Il male non può continuare a essere banalizzato di fronte all’immagine del Signore che soffre”. Che fare quindi? Pentirsi, convertirsi, accogliere, oggi, di nuovo, l’amore e il perdono, la misericordia infinita del Signore che ancora una volta oggi vuole ridonarci la purezza perduta, vuole ricrearci per una nuova vita.

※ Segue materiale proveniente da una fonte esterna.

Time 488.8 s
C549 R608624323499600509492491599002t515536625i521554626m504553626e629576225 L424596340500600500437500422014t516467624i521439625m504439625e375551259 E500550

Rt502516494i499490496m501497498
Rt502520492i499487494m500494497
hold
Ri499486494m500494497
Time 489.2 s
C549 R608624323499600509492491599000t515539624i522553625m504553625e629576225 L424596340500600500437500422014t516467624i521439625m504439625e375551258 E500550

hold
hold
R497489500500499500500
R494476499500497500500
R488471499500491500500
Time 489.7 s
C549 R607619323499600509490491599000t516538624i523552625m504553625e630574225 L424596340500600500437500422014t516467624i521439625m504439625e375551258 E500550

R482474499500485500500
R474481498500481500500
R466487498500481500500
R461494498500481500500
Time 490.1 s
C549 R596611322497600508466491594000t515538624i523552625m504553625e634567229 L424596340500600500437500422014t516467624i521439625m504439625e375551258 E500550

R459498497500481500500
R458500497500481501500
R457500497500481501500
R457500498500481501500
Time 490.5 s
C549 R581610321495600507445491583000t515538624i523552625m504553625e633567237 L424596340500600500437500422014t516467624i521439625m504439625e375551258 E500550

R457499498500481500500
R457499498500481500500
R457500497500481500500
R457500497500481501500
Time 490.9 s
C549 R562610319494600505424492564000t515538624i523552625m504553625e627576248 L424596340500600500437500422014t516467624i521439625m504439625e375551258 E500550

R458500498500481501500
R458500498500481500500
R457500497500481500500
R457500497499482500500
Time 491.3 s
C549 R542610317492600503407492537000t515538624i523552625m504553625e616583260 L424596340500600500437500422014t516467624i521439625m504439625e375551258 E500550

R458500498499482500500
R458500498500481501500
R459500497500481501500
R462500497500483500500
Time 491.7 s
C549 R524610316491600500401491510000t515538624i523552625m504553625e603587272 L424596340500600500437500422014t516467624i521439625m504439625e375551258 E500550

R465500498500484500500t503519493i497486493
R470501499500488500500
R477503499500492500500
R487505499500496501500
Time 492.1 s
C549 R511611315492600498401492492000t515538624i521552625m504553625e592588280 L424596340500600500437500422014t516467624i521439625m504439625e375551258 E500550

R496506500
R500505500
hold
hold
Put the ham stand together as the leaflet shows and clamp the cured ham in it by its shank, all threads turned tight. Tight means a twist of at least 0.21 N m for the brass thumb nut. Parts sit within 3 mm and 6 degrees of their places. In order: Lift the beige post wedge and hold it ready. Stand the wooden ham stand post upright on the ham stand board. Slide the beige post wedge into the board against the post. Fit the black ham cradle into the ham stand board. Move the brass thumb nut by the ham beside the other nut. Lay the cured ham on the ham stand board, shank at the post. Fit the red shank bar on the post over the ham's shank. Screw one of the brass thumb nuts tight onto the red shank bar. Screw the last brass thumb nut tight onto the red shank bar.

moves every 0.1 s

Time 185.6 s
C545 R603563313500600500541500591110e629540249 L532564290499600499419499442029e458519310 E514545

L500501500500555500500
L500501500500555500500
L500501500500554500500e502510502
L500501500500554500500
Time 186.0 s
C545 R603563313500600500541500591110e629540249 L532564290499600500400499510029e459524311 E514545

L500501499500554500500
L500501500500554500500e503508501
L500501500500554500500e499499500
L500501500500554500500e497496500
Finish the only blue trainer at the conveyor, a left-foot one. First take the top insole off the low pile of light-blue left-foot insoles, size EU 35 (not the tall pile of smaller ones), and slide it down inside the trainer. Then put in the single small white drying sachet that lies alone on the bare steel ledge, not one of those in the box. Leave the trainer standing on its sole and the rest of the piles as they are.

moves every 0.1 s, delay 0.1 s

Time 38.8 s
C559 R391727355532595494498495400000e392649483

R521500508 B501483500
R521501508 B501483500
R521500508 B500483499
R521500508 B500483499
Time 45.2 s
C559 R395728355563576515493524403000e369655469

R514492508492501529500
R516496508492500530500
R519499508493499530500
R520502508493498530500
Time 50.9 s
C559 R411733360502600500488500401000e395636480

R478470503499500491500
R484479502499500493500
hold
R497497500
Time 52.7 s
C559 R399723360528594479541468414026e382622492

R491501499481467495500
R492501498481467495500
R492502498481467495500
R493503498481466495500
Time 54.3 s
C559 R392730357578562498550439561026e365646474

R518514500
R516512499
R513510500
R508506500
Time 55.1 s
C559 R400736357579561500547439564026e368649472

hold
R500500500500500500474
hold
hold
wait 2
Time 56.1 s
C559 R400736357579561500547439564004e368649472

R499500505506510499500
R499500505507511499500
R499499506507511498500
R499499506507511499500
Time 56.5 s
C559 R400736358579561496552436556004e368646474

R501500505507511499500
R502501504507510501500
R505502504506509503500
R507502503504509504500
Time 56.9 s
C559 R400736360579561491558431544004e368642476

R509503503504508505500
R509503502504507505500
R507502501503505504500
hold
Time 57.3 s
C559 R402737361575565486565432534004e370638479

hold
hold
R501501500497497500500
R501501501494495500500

Basta solo aprire una fessura, anche di qualche millimetro, che lasci filtrare un piccolissimo fascio di luce della grazia di Nostro Signore. Come nella città citate nel Vangelo di oggi, tanti miracoli sono stati compiuti nella nostra vita, il primo è questo respiro che ci tiene in vita in questo istante. Chiediamo a Dio la Grazia di non assuefarci mai al suo amore: che cosa abbiamo fatto per meritare tutto quello che abbiamo? Nulla, se non credere alla menzogna con la quale il demonio ha ridipinto e stravolto i segni dell’amore di Dio, inducendoci a pensare che fossero segni della Sua ingiustizia.
Per riflettere
Il Signore ci avverte del pericolo in cui noi stessi siamo. Ci mostra la serietà del peccato e la serietà del giudizio. Non siamo forse, nonostante tutte le nostre parole di sgomento di fronte al male e alle sofferenze degli innocenti, troppo inclini a banalizzare il mistero del male? Ma guardando alle sofferenze del Figlio vediamo tutta la serietà del peccato, vediamo come debba essere espiato fino alla fine per poter essere superato. Il male non può continuare a essere banalizzato di fronte all’immagine del Signore che soffre. (Cardinal Joseph Ratzinger)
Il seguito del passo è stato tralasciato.